What is the minimum number of moves that we need in order to obtain two equal strings?
Input Format and Constraints:
The first and the second line of the input contains two strings A and B. It is guaranteed that the superset their characters are equal.
1 <= length(A) = length(B) <= 2000
All the input characters are between 'a' and 'z'
Output Format:
Print the minimum number of moves to the only line of the output
Sample input:
aab
baa
Sample output:
1
Explanation:
Swap the first and last character of the string aab to convert it to baa. The two strings are now equal.
EDIT : Here is my first try, but I'm getting wrong output.
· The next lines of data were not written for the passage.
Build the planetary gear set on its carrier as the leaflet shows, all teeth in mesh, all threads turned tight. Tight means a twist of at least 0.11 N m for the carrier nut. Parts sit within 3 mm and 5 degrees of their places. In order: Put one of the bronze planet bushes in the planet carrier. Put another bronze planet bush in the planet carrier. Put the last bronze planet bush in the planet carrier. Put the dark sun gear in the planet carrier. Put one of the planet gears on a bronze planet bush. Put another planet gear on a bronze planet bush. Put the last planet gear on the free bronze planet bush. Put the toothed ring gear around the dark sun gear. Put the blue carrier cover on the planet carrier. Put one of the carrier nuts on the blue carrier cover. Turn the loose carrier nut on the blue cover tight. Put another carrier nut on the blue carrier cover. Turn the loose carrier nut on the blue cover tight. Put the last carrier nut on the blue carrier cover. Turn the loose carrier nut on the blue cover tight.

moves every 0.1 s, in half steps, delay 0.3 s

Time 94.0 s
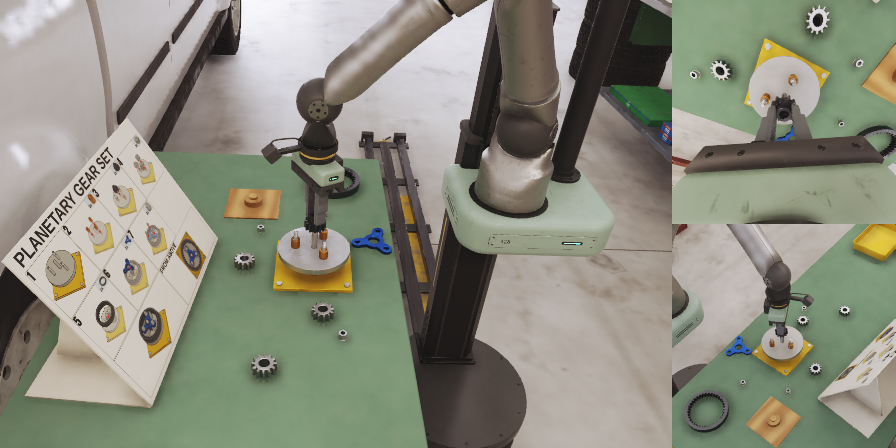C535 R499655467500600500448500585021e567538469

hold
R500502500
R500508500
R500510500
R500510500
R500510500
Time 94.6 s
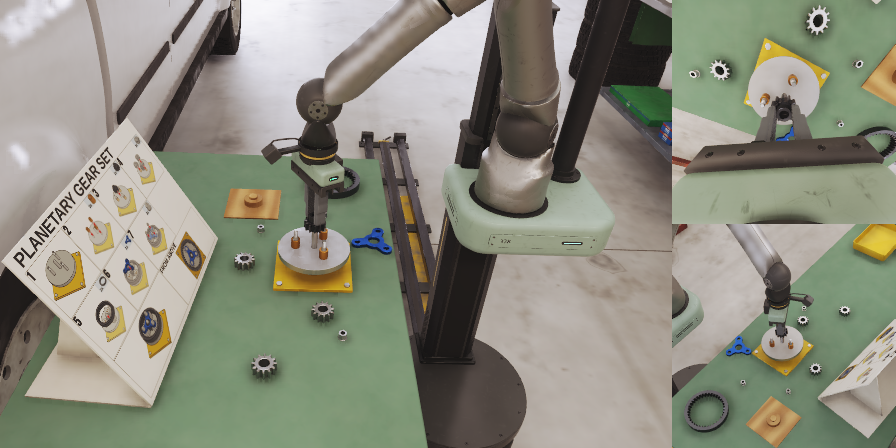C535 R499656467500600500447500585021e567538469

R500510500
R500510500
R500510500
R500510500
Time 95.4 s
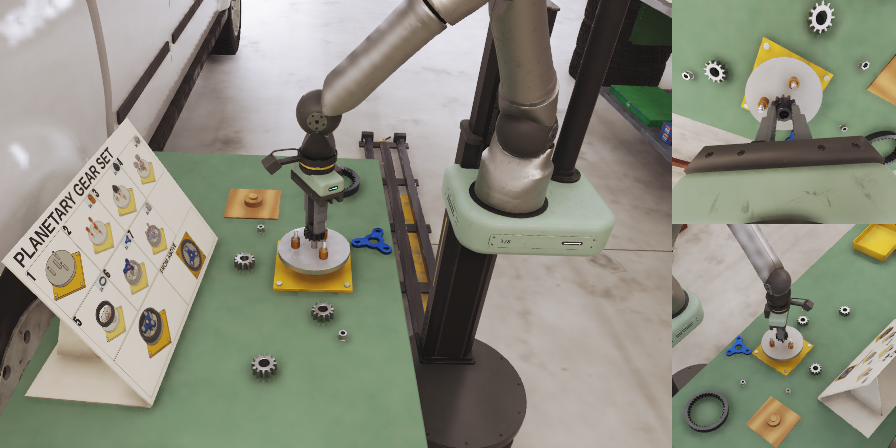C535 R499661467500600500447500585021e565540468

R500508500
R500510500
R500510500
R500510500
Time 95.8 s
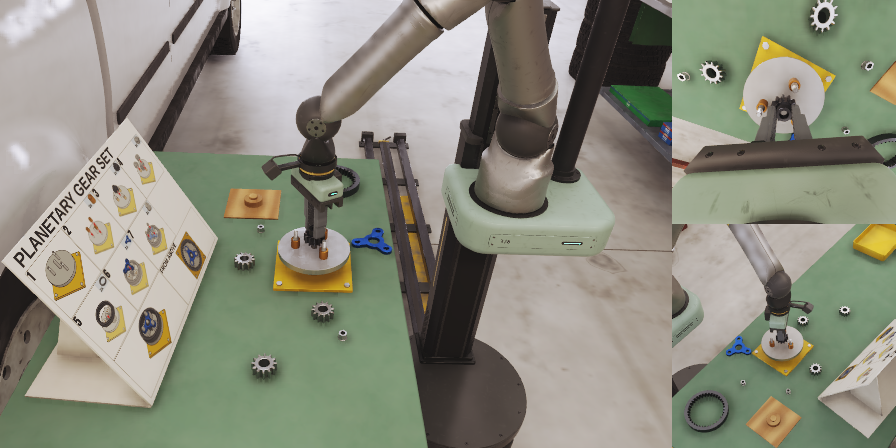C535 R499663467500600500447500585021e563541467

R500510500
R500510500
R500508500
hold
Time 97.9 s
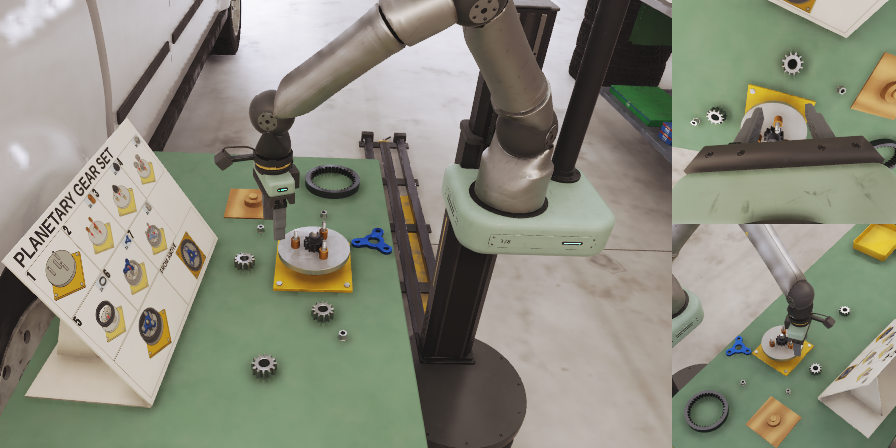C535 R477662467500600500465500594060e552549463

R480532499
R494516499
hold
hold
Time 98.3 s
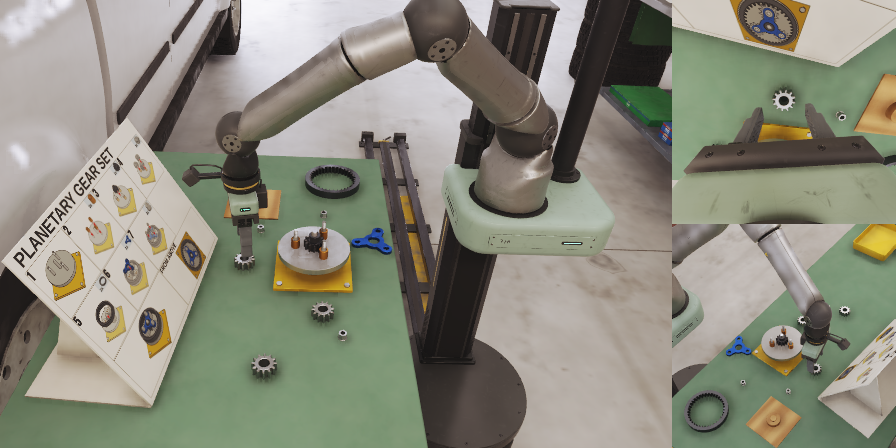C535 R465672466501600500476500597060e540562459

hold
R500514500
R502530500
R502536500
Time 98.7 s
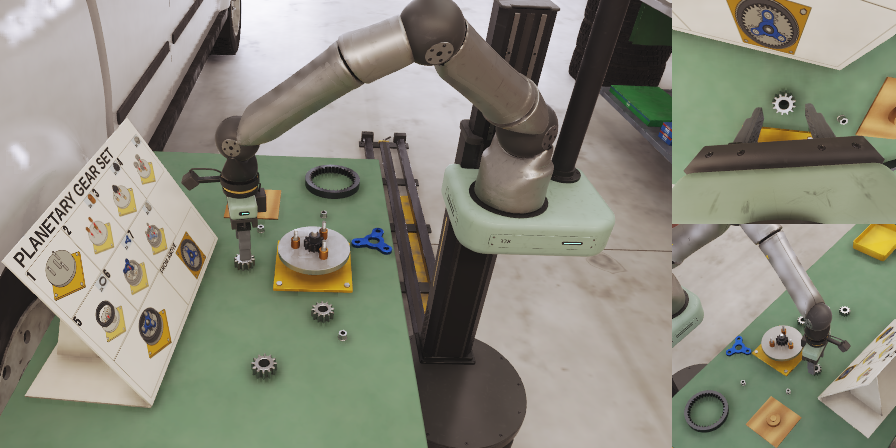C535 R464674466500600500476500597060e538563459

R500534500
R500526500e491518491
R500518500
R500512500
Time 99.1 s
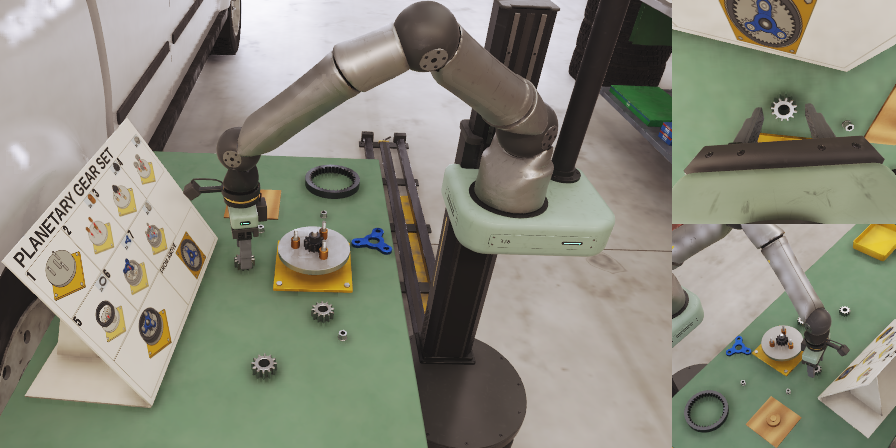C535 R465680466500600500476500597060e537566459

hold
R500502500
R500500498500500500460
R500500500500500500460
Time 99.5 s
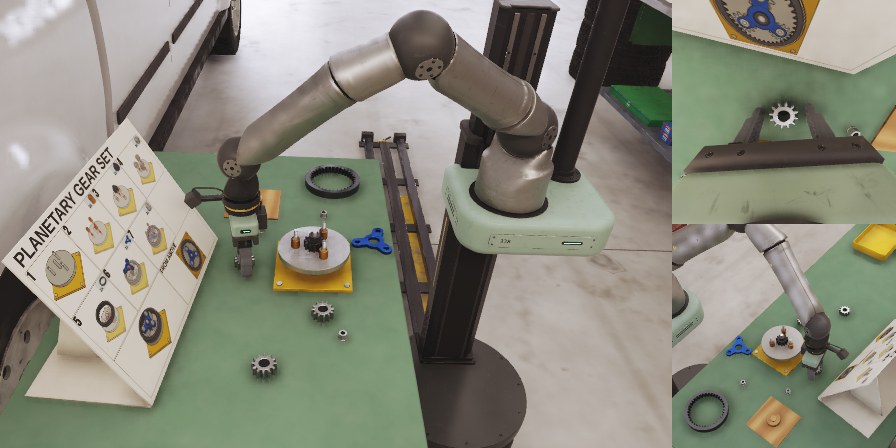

Can someone guide me what is wrong in my approach.
int minStringMoves(char* a, char* b) {
int length, pos, i, j, moves=0;
char *ptr;
length = strlen(a);
for(i=0;i<length;i++) {
// Find the first occurrence of b[i] in a
ptr = strchr(a,b[i]);
pos = ptr - a;
// If its the last element, swap with the first
if(i==0 && pos == length-1) {
swap(&a[0], &a[length-1]);
moves++;
}
// Else swap from current index till pos
else {
for(j=pos;j>i;j--) {
swap(&a[j],&a[j-1]);
moves++;
}
}
// If equal, break
if(strcmp(a,b) == 0)
break;
}
return moves;
}
Take a look at this example:
aaaaaaaaab
abaaaaaaaa
Your solution: 8
aaaaaaaaab -> aaaaaaaaba -> aaaaaaabaa -> aaaaaabaaa -> aaaaabaaaa ->
aaaabaaaaa -> aaabaaaaaa -> aabaaaaaaa -> abaaaaaaaa
Proper solution: 2
aaaaaaaaab -> baaaaaaaaa -> abaaaaaaaa
You should check if swapping in the other direction would give you better result.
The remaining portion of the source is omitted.